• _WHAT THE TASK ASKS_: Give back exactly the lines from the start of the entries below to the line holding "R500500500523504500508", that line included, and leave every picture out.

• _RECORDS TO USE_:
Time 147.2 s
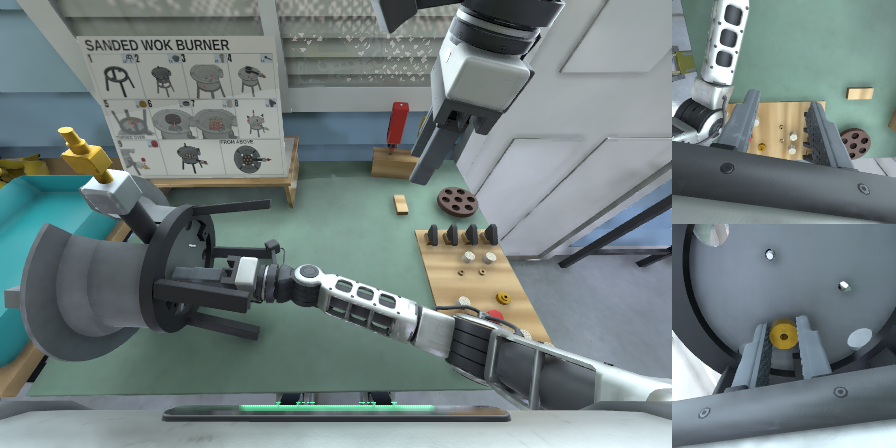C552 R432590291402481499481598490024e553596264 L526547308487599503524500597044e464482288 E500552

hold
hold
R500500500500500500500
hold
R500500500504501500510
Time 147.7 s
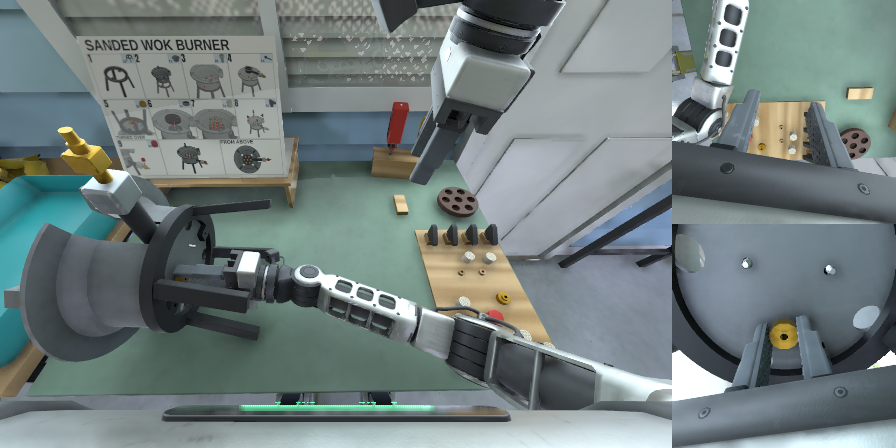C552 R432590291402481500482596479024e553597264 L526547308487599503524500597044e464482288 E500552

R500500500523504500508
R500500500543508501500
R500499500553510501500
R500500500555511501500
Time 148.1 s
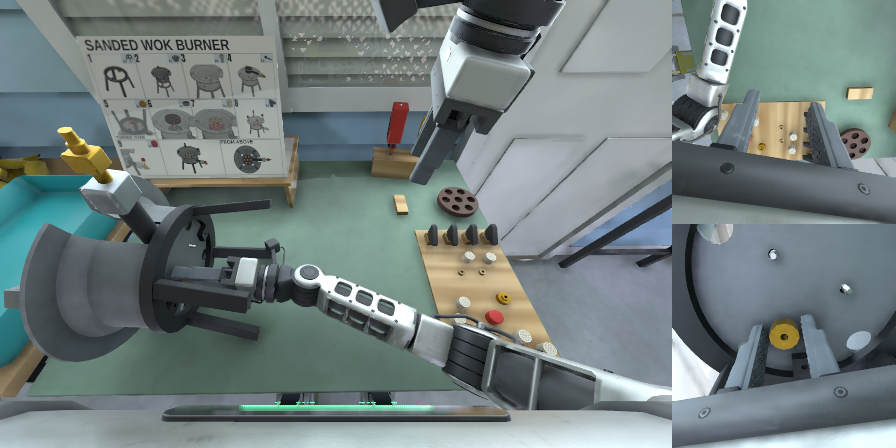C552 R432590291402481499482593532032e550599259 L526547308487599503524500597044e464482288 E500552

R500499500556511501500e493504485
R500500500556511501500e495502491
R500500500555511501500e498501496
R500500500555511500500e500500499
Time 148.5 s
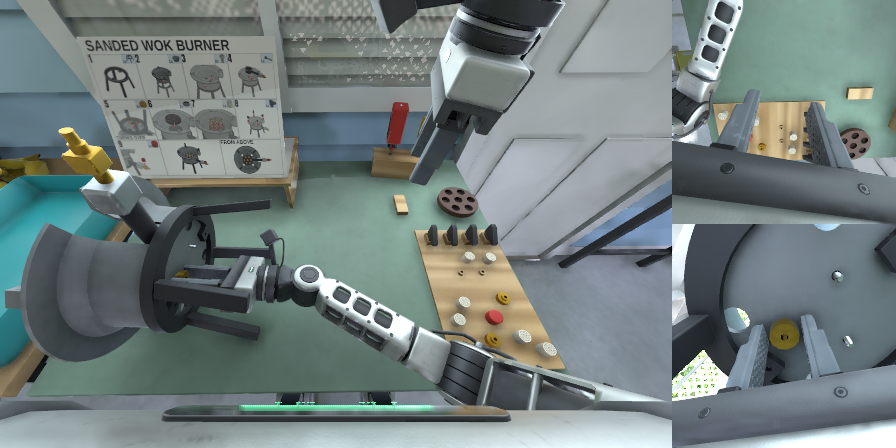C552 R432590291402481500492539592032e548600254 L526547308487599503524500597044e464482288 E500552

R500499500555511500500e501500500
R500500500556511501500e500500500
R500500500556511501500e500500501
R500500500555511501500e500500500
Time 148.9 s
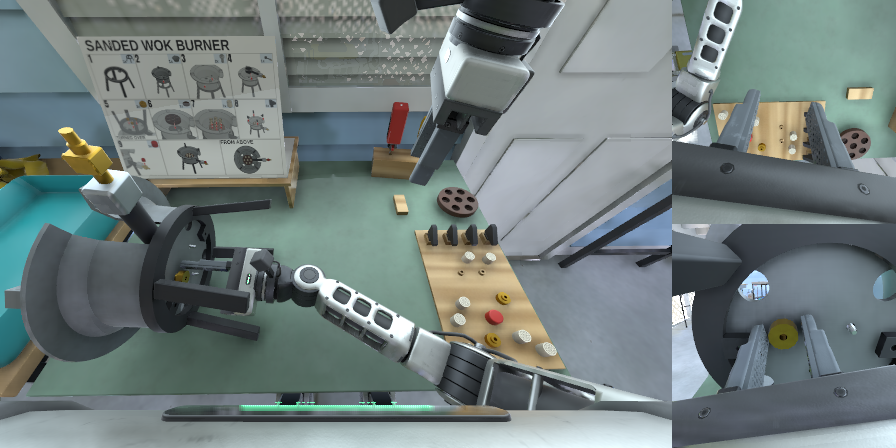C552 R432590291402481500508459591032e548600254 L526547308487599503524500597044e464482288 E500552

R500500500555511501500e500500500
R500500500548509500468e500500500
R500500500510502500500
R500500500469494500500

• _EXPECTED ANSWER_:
Time 147.2 s
C552 R432590291402481499481598490024e553596264 L526547308487599503524500597044e464482288 E500552

hold
hold
R500500500500500500500
hold
R500500500504501500510
Time 147.7 s
C552 R432590291402481500482596479024e553597264 L526547308487599503524500597044e464482288 E500552

R500500500523504500508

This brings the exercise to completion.